We know that $y$ is displacement so the dimension of $y$ is also $\left[y\right]=\left[M^0{L}^1{T}^0\right]$

Thus Left-hand side is equal to right-hand side and this can be true only when the term $e^{-{\left(\frac{x}{a}+\frac{t}{T}\right)}^2}$ is dimensionless so this way

and we know that the $xandt$ are distance and time respectively thus the dimension of $\left[x\right]=\left[L\right]and\left[t\right]=\left[T\right]$.

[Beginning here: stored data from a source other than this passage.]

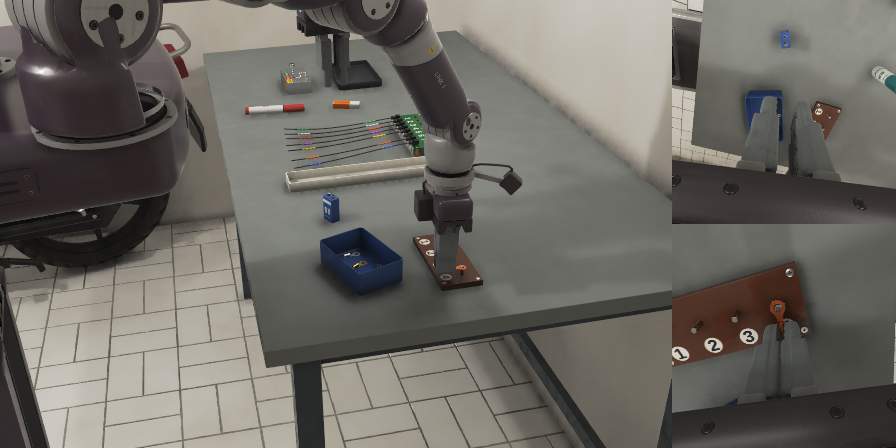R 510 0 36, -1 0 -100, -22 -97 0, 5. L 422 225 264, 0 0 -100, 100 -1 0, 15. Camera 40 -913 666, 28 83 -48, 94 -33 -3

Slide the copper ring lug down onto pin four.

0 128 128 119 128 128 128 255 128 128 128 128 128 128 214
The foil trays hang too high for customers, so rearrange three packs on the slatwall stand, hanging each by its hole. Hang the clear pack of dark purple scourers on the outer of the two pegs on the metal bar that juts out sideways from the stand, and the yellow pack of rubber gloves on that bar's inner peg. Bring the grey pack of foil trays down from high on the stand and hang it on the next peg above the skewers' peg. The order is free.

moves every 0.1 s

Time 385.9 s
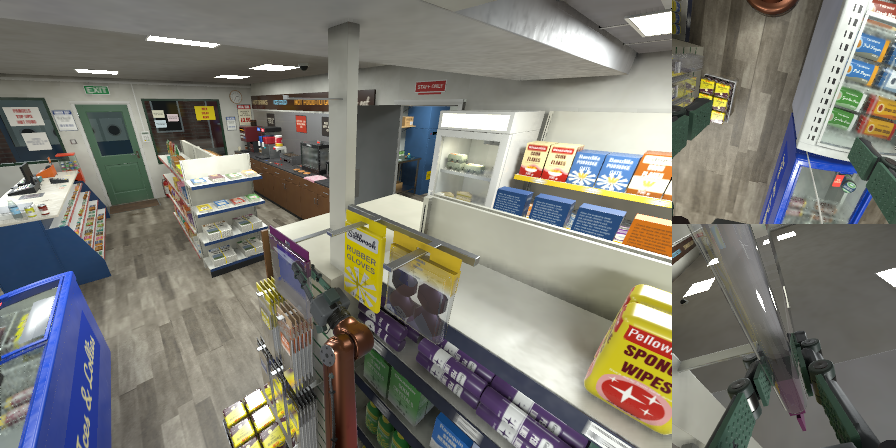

So for the the term $e^{-{\left(\frac{x}{a}+\frac{t}{T}\right)}^2}$to be dimensionless it is required that

$T$ is time period

Thus the dimension of $T$ is $\left[T\right]=\left[M^0{L}^0{T}^1\right]$

The dimension of $a$ is also equal to the dimension of $x$ so the dimension of $a$ is

$\left[a\right]=\left[M^0{L}^1{T}^0\right]$

Therefore the dimension is,

$$\begin{gathered} \left[A\right]=\left[M^0{L}^1{T}^0\right] \\ \left[a\right]=\left[M^0{L}^1{T}^0\right] \\ \left[T\right]=\left[M^0{L}^0{T}^1\right] \end{gathered}$$

Part (b):

Step 2: Calculate the wave speed:

Know that the wave speed is,

$v=\frac{\lambda }{T}\dots \dots \dots \dots \dots \left(2\right)$

Where $\lambda andT$ are wavelength and time period respectively.

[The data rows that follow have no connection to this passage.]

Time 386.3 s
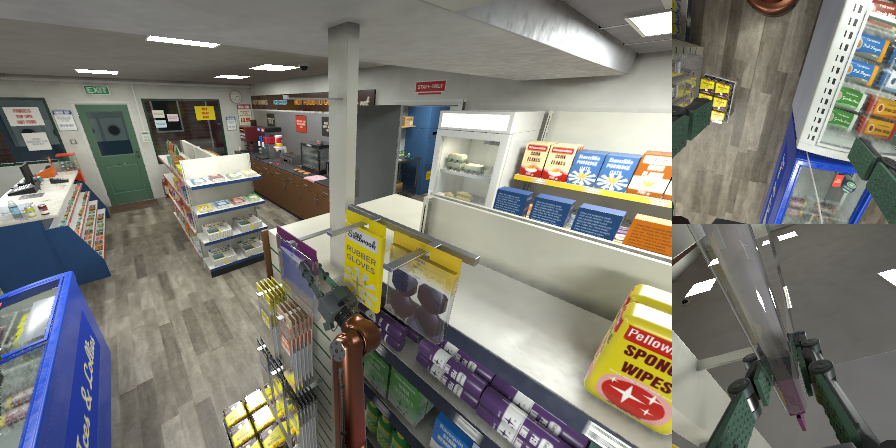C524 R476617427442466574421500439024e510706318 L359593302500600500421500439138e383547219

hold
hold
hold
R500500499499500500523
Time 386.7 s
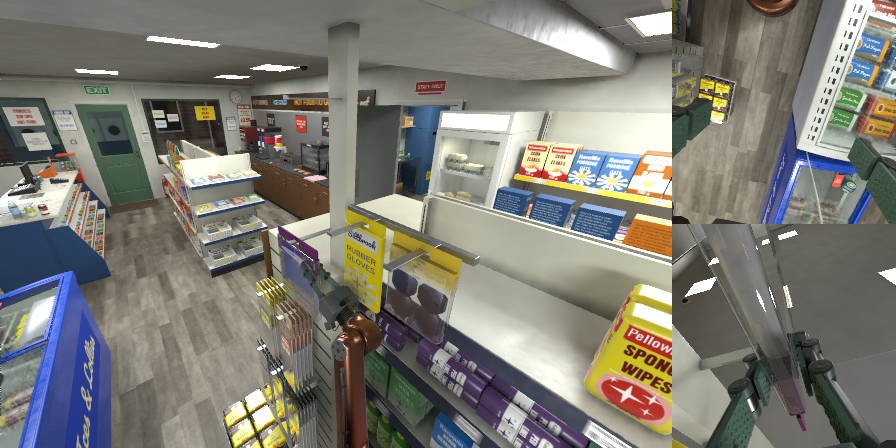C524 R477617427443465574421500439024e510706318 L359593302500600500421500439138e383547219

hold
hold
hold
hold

Now comparing the general wave equation with the given equation (1)-

The general wave equation

$y=A\sin \left[\left(\frac{t}{T}\right)-\left(\frac{x}{\lambda }\right)\right]$

On comparing we get

$\lambda =a$

Substituting the value of $\lambda$ in equation (2)

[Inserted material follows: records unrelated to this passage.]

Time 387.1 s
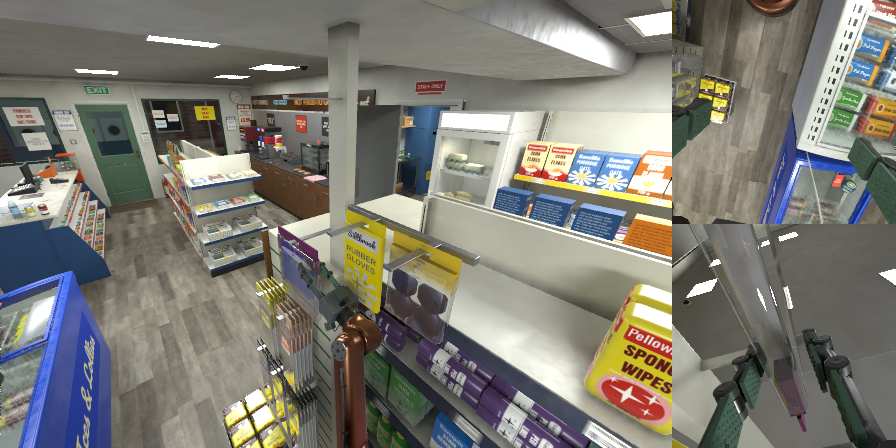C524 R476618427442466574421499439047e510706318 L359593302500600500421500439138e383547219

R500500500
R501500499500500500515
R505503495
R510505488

Therefore the wave speed is $v=\frac{a}{T}$.

Part (c):

Step 3: Calculating the direction in which the wave is travelling:

Suppose that $y=f\left(t+\frac{x}{v}\right)$ then the wave travels in the negative direction.

If $y=f\left(t-\frac{x}{v}\right)$then the wave travels in the positive direction.

Therefore,

$$\begin{gathered} y=A{e}^{{\left[\left(\frac{x}{a}\right)+\left(\frac{t}{T}\right)\right]}^{-2}} \\ y=A{e}^{-\frac{1}{T}{\left[t+\left(\frac{xT}{a}\right)\right]}^{-2}} \\ y=A{e}^{-\frac{1}{T}\left[t+\frac{x}{v}\right]} \\ y=A{e}^{-f\left[t+\frac{x}{v}\right]} \end{gathered}$$

Since we got $y=f\left(t+\frac{x}{v}\right)$

Hence, the wave is travelling in a negative direction.

Part (d):

Step 4: Calculating the maximum of the pulse located at$t=T?Att=2T?$

The maximum of the pulse is when $y=A$ for this $e^{-{\left(\frac{x}{a}+\frac{t}{T}\right)}^2}$must be equal to $1$.

$e^{-{\left(\frac{x}{a}+\frac{t}{T}\right)}^2}=1$

Using the property rule $e^0=1$

$$\begin{gathered} \left(\frac{x}{a}+\frac{t}{T}\right)=0 \\ \frac{x}{a}=-\frac{t}{T}\dots \dots \dots \dots \dots \dots \left(3\right) \end{gathered}$$

When $t=T$ then substituting the value in equation (3)

$$\begin{gathered} \frac{x}{a}=-\frac{T}{T} \\ x=-a \end{gathered}$$

When $t=2T$ then substituting the value in equation (3)

$$\begin{gathered} \frac{x}{a}=-\frac{2T}{T} \\ x=-2a \end{gathered}$$

Thus, at $t=T$ the maximum pulse $y_{max}=A$ is at $x=-a$that in the negative direction and at $t=2T$ the maximum pulse $y_{max}=A$ is at $x=-2a$that in the negative direction.